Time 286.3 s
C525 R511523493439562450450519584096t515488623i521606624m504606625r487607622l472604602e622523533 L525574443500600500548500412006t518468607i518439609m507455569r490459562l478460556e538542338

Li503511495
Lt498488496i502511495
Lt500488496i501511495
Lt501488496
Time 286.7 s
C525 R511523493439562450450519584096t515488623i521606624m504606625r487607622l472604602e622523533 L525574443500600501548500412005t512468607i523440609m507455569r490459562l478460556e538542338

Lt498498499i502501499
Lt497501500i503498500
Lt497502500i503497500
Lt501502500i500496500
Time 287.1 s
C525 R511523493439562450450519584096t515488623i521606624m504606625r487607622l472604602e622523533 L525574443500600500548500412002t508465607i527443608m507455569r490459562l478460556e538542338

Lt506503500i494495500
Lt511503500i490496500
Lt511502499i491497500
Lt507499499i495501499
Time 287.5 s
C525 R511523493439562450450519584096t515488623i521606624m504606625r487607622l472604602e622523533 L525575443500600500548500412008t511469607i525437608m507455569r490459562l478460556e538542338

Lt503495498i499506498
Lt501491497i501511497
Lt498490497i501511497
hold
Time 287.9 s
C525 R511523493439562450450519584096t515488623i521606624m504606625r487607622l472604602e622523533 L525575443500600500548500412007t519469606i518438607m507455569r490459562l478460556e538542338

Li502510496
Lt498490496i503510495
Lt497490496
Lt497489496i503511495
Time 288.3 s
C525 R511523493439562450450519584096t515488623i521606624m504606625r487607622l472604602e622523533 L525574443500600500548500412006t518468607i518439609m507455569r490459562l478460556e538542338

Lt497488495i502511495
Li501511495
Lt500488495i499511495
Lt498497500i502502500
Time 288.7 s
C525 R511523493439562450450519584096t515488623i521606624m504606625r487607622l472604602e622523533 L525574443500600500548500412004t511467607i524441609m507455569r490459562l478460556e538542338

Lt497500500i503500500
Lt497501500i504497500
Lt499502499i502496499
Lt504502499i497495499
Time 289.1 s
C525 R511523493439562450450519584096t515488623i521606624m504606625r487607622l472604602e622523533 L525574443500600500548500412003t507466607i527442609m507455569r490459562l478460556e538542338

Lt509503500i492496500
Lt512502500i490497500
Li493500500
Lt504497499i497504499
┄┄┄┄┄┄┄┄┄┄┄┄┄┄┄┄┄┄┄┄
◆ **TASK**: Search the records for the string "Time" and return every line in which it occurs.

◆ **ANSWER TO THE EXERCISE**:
Time 286.3 s
Time 286.7 s
Time 287.1 s
Time 287.5 s
Time 287.9 s
Time 288.3 s
Time 288.7 s
Time 289.1 s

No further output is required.